Liu: As the datasets, generative models, and physics simulators continue to expand and improve, it is possible to train a digital twin of you that predicts the way you move and the actions you would take based on your observation of the world.
Wetzstein: Access to some of these technologies will also expand. So far, replicating a person’s likeness with photogrammetry has been exclusive to high-cost production settings. But that’s already changing. The rise of generative AI tools like Midjourney and DALL·E 2 gives anybody the ability to create any images they want. Soon enough, this is going to be happening for videos, too, and it’s going to be indistinguishable from film content.
Wow…so, will the film industry even need actors at that point?

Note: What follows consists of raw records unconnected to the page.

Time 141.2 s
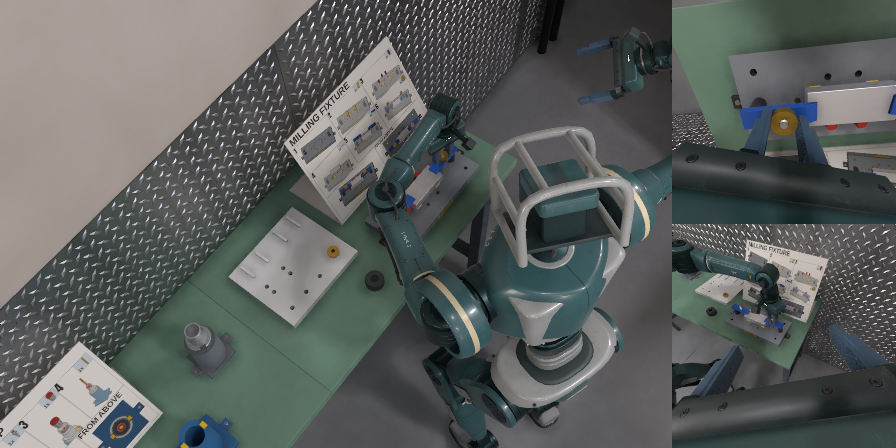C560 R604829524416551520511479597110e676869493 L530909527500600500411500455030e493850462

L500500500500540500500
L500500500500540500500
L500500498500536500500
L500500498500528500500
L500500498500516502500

Wetzstein: That’s the question, right? Replacing extras in the background seems like the first application for AI-generated identities. What's the worth of the actor if you can just create a digital double and edit it any way people want? Does the actor own the copyright to that? And if they do, if you edit the digital double, is that still the actor or is that a different identity that doesn’t belong to anybody?
I don’t think the need for good actors will ever be completely replaced. And with the right legal framework, this could potentially benefit actors, too. If you have control over your digital double and sell it to different places, you could shoot a hundred movies at the same time, virtually.

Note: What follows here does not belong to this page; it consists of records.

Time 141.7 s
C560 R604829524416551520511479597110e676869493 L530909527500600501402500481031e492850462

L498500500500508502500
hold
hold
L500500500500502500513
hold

Liu: We can’t create perfect digital doubles at a large scale yet. You’d need a lot of data from actors. If I only have data on Benedict Cumberbatch walking around, I can only recreate walking motion; I can’t recreate him talking like Sherlock Holmes. And when it comes to 3D human motion, data acquisition is really challenging. You need special devices to do that.

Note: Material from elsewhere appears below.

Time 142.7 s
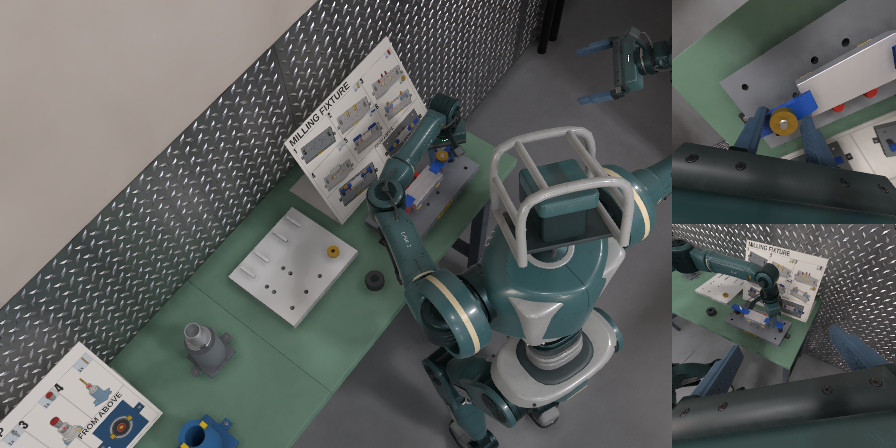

So movies would be hard, because actors do so many movements. But if I just want a short commercial of someone walking towards a chair, sitting down and drinking a beer, that could be done with a pretty reasonable amount of data.
What could we use this technology for outside of the entertainment industry?
Wetzstein: These models can take a single image of a person and extrapolate how they would plausibly look from different angles. That allows you to do things like 3D teleconferencing or photo editing: how many times have you taken a picture with friends or family and somebody isn’t looking at the camera, or has their eyes closed? You can do small edits like that.
Liu: I’m interested in digital doubles mostly for biomechanical and medical reasons. They could be a really good diagnostic tool: if we can accurately model your spine and combine that with secondary information — if we ask when it hurts when you walk, measure your muscle activation and other things — then we can probably solve an inverse problem to figure out why something hurts, or what the cause of your illness was.
Do people have anything to worry about as digital doubles technology becomes more powerful and accessible?
Liu: If I were Benedict Cumberbatch, I would not let people collect a lot of data about me, let’s just put it that way. Once someone has enough data, you never know what kind of model they could build.
Wetzstein: People always get scared about new technologies. And that's okay — with these emerging capabilities, you can make a digital double do anything. We need to be very careful about this because it has the potential to tarnish reputations or spread misinformation. It's important to start conversations with lawmakers about how to make sure these tools don't fall into the wrong hands. We're not at a point where you could use them to change the political landscape of the world, but I think we're not too far away.
But what we’re seeing now is part of a natural progression. 20 years ago, when the first “Toy Story” movie came out, computer graphics were rudimentary, and now they’ve achieved photo-realism. Is there a big outcry about that? No, because it’s being used in mostly responsible ways. We just need to make sure we’re aware of what’s going on.